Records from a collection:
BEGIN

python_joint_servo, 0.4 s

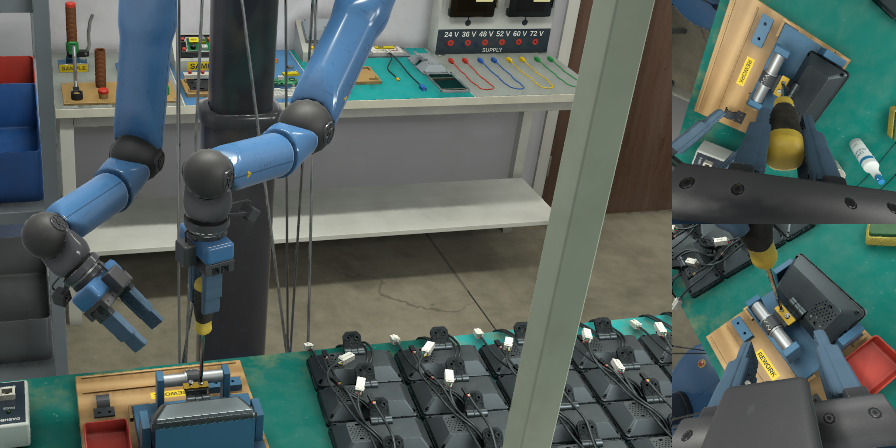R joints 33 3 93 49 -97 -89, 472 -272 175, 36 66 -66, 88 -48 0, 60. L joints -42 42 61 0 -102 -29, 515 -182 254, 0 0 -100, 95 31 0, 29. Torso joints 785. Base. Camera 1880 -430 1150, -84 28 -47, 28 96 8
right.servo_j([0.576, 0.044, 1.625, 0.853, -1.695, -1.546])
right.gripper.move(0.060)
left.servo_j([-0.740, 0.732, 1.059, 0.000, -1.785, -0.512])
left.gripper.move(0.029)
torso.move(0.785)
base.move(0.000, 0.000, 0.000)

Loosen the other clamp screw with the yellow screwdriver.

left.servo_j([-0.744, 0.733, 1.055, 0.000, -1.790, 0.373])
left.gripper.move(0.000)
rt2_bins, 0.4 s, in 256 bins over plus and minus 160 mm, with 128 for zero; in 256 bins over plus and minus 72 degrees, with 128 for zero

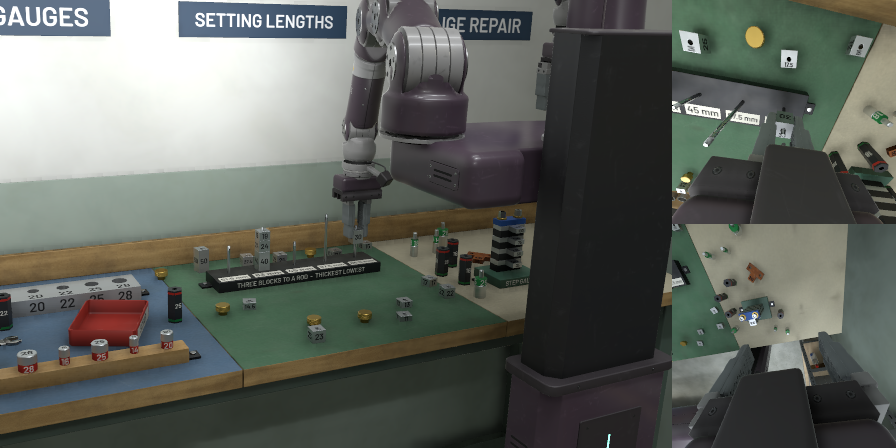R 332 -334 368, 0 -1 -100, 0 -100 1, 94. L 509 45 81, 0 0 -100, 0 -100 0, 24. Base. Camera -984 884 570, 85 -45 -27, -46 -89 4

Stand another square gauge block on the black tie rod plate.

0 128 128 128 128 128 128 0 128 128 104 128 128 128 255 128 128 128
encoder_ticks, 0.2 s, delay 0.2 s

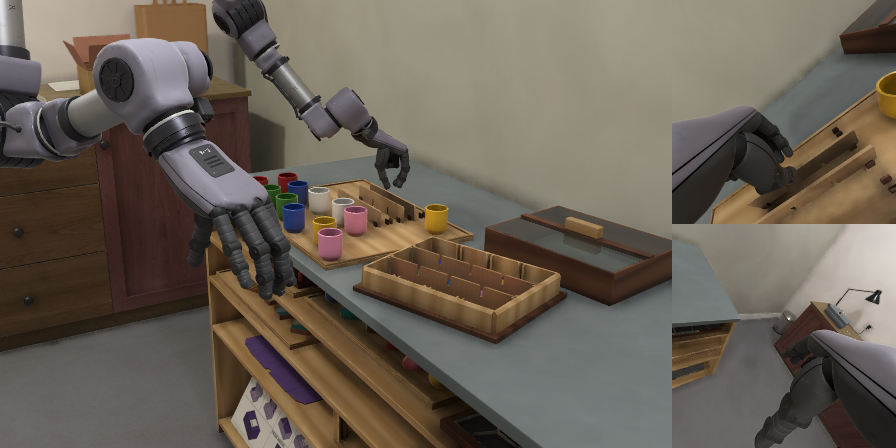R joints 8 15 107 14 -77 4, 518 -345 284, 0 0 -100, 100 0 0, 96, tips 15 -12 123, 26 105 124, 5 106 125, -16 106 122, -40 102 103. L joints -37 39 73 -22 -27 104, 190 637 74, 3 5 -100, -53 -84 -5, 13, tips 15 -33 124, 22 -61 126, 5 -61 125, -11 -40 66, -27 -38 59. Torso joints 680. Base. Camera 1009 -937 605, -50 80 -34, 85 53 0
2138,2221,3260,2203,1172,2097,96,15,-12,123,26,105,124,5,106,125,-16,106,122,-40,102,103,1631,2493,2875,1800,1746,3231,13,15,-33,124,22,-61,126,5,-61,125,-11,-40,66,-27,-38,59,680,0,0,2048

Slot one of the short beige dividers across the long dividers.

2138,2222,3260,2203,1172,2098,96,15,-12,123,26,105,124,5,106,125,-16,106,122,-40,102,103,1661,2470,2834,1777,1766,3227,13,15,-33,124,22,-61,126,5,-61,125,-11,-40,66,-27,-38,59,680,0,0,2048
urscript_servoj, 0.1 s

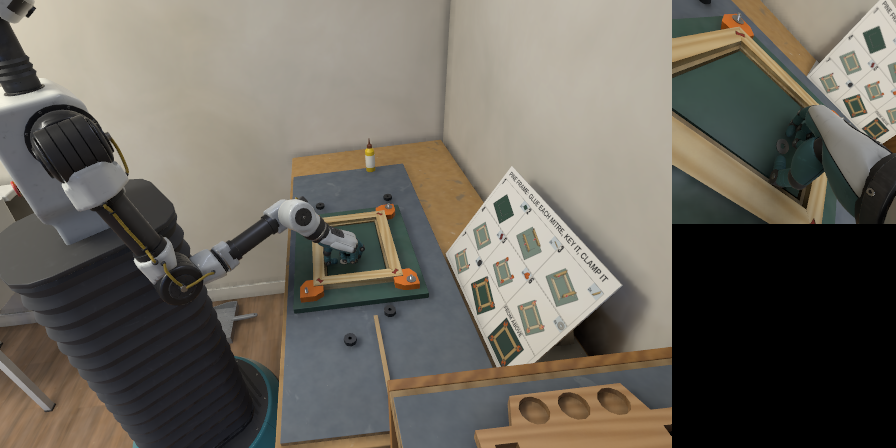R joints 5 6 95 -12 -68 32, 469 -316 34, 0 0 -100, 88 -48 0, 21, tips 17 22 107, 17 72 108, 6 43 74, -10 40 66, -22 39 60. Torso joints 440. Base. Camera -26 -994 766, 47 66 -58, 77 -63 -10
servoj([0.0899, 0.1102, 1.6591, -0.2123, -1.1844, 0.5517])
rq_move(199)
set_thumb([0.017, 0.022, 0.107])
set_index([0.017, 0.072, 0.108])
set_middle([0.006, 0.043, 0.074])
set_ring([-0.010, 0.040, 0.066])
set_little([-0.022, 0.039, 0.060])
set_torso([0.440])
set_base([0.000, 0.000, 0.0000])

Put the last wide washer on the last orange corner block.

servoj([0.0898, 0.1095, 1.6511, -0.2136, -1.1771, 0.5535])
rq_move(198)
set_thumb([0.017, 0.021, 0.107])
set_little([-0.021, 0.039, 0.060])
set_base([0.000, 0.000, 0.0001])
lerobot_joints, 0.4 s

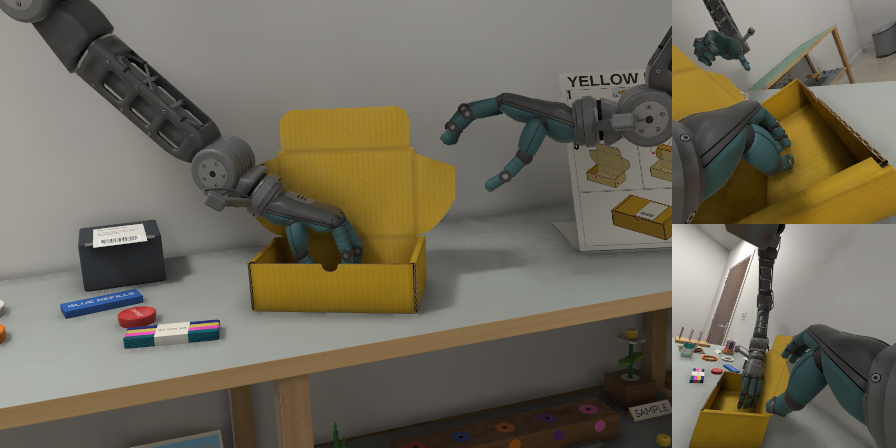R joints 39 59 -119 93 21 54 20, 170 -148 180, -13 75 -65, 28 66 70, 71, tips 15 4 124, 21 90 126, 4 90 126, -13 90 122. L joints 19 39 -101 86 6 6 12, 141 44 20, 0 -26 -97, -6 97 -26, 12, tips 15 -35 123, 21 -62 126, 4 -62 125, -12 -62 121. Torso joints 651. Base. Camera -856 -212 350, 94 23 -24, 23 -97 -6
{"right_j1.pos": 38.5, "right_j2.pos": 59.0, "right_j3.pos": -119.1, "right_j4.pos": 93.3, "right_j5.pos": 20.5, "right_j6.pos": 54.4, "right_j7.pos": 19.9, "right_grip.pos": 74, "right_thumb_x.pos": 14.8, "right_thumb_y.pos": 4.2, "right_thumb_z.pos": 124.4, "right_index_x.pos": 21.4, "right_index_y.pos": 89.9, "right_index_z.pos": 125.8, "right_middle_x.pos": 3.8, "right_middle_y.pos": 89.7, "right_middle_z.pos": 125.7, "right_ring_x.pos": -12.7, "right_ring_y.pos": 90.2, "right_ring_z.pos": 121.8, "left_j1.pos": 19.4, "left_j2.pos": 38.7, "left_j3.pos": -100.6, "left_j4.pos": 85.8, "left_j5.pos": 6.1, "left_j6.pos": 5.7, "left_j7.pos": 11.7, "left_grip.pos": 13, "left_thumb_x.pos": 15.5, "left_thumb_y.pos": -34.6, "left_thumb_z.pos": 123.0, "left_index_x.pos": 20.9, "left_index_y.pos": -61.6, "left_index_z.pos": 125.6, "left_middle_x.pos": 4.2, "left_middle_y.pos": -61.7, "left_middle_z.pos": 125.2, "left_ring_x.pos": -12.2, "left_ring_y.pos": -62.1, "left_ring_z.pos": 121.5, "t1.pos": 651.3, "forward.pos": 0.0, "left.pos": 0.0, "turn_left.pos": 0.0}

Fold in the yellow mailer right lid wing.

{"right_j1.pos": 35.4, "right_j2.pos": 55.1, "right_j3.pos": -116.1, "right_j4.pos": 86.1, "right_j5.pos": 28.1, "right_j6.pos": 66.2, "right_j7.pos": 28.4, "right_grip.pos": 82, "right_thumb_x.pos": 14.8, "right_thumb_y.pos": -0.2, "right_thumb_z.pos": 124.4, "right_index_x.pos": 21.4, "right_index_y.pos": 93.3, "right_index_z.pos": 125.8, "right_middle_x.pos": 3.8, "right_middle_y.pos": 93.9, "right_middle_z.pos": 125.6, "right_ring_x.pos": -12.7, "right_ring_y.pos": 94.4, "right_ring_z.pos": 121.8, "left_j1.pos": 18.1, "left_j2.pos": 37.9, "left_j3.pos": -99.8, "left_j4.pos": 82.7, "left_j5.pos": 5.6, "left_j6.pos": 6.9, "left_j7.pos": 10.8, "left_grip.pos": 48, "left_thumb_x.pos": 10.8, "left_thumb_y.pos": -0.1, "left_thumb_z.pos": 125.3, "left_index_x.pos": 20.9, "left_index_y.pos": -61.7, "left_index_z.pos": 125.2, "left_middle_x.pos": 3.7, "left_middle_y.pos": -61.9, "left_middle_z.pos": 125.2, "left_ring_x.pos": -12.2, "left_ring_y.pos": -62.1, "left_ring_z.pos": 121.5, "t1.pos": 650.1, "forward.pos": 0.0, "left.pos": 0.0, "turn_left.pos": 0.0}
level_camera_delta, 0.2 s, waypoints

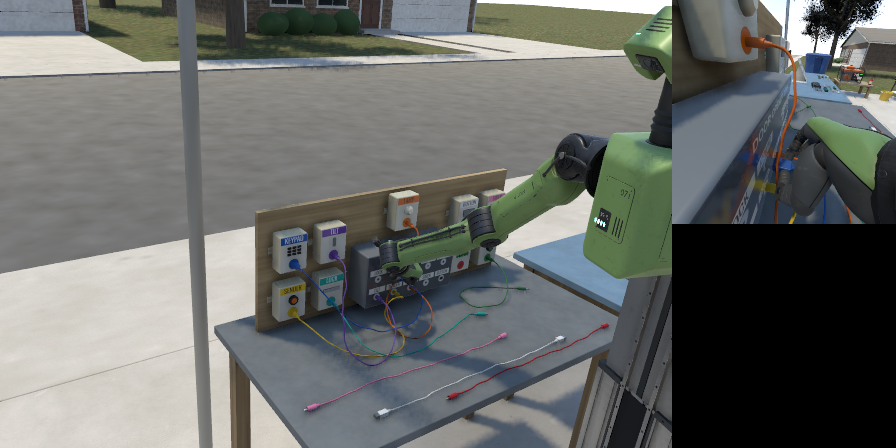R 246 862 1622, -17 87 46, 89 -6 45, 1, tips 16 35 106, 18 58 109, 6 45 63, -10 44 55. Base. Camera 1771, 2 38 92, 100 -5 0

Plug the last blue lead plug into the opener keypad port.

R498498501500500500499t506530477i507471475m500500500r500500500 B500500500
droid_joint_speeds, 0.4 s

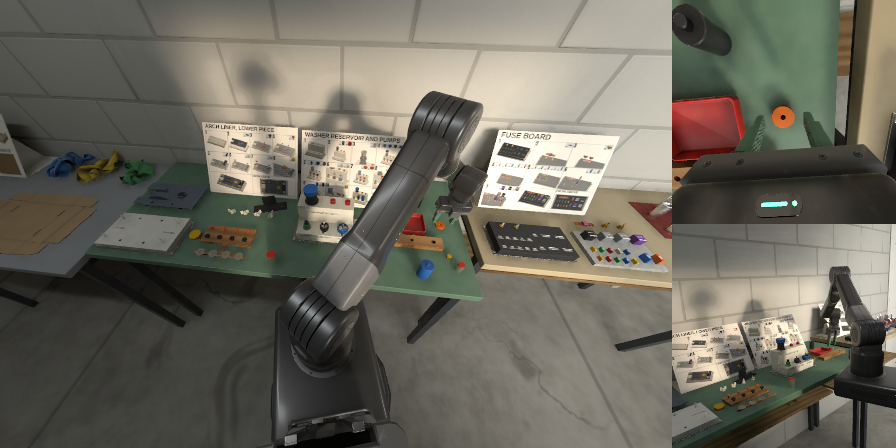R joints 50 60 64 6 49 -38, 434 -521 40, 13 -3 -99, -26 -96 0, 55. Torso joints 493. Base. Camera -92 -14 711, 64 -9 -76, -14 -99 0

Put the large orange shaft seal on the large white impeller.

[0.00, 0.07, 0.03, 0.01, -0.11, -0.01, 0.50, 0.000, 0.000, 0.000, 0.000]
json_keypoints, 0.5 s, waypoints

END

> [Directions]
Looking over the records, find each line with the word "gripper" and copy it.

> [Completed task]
right.gripper.move(0.060)
left.gripper.move(0.029)
left.gripper.move(0.000)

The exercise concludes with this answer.